The duty officer can add in scenarios to the forecast levels, e.g. if expecting a surge from the sea and/or high winds, and look to see what effect this will have on the forecast levels. However, many other things can happen that affect the actual levels that occur. Local knowledge of the duty officers is very helpful in such situations. For example:

  • Water can join a river between telemetry stations, causing unexpected peaks at the station downstream.
  • A sudden localised downpour will affect everything downstream. This type of thing will have a greater impact if the ground is already wet - or very dry - as the water will not be absorbed.

(The floods in November 2000 were unusual in that the heaviest rainfall was not in the upper reaches, which would have alerted the EA by being fed in via the monitoring systems, but fell in the lower reaches of the rivers and the subsequently flooded areas themselves. In fact some of the monitors in the upper reaches didn’t rise much above seasonal norms during the whole period.)

The duty officers have laptops at home and can do all the above from home – but it is slower and ties up the phone line so they often open the incident room. The duty officer is involved in lots of operational work, directing men on the ground.

Alerts system - Floodline Warnings Direct (FWD)

A new alerts system, which is GIS based, had just gone live. The target area is based upon local knowledge of places that flood frequently.

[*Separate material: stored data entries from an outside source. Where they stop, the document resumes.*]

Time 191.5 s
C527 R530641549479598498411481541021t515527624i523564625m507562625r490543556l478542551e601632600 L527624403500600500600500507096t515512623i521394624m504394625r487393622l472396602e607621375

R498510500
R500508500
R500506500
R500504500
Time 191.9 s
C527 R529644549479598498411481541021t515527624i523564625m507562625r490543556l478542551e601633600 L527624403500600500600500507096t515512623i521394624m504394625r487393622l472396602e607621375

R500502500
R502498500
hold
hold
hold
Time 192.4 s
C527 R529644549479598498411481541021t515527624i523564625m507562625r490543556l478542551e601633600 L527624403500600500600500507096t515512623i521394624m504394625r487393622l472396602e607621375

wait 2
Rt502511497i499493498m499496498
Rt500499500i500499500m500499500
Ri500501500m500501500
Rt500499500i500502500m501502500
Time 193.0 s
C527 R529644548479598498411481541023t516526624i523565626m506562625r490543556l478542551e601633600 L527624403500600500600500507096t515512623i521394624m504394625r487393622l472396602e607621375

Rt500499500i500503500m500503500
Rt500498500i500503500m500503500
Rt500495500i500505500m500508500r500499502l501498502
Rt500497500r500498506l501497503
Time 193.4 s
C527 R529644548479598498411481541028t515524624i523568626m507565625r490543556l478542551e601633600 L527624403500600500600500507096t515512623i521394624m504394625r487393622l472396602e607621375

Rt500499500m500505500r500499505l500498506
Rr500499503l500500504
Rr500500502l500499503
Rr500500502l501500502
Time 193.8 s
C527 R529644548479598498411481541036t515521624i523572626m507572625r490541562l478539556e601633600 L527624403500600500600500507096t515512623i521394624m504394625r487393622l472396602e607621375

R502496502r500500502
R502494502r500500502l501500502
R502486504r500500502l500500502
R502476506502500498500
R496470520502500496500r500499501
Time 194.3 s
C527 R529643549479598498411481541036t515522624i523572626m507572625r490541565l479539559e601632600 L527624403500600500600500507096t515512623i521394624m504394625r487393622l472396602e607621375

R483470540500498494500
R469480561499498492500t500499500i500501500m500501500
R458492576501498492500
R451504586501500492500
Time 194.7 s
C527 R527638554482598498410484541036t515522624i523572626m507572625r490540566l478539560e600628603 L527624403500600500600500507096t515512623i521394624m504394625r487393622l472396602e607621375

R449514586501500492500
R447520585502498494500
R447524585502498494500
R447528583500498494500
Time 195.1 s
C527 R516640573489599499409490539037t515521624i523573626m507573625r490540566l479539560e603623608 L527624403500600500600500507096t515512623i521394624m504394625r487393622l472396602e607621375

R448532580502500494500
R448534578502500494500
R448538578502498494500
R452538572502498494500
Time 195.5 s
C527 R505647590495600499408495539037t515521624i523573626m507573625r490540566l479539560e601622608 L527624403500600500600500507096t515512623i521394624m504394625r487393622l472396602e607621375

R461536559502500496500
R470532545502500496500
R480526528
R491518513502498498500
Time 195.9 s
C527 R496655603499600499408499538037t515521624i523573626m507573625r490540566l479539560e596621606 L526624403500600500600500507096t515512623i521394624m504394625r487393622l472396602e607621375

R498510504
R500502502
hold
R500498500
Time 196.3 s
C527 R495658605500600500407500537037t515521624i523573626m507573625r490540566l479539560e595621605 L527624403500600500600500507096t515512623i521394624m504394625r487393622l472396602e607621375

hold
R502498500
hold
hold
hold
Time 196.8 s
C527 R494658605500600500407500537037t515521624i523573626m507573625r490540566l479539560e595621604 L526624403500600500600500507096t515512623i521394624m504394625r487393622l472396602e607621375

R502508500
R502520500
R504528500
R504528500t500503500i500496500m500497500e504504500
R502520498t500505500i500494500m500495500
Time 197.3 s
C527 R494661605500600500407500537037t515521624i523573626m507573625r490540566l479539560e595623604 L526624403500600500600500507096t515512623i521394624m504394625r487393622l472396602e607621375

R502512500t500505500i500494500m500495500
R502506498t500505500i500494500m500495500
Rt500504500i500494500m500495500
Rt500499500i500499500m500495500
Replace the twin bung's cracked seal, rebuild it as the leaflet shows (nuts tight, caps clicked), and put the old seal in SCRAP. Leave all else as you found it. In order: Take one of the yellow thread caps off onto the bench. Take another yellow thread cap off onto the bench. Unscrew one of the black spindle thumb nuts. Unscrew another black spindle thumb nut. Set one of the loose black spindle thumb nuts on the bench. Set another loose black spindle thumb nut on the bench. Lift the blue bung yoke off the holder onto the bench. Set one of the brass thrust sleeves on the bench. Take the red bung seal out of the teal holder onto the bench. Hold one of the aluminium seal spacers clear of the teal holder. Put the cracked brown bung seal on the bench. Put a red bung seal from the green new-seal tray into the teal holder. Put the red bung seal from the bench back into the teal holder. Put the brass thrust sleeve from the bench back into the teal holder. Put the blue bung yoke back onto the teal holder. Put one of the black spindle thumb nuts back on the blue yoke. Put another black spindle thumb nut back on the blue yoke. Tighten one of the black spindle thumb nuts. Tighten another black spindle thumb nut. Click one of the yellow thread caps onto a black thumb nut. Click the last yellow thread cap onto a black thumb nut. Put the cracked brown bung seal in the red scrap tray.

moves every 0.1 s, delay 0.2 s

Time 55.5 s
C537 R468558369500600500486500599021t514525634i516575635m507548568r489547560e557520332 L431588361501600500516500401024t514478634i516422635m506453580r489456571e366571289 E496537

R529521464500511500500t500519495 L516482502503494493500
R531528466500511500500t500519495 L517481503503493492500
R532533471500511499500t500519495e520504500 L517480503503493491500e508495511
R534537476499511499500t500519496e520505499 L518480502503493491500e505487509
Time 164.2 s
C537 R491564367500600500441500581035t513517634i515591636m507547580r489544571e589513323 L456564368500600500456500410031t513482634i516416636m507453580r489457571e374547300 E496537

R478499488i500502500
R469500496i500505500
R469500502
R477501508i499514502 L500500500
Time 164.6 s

There is also a map with shaded areas. The shaded areas give the 1000 year outline assuming that there are no defences; this is based on LIDAR (LIDAR - aeroplane shows the height of the land in a grid 10m2). The EA usually warn people with a 100 year risk. Residents in the area can self-register and keep their details up to date.

The alerts can be issued via a number of channels, being telephone, fax, mobile, SMS or email or a combination and this can be configured for each residence. Each method chosen has its own time frame. The system tries each method (that is appropriate for the time of day) several times then tries the next contact sequence e.g.

  • home 17:00 - 09:00 contact sequence 1
  • work 09:00 - 17:00 contact sequence 1
  • mobile 00:00 - 24:00 contact sequence 2

The officer can set up the message using text to voice conversion which can be amended phonetically (for local dialects etc.).

Warning times vary depending upon the current situation and the geography of the area. For example, the Derwent is slow to rise and slow to clear so usually gets plenty of warning. By contrast, places at the head of a steep valley have levels which rise very quickly so it is harder to give a lot of warning.

Both groups found their visit very interesting and informative. There is a mix of technologies employed, forming a system which quickly gives the duty officer the information that is needed in an emergency - and routinely.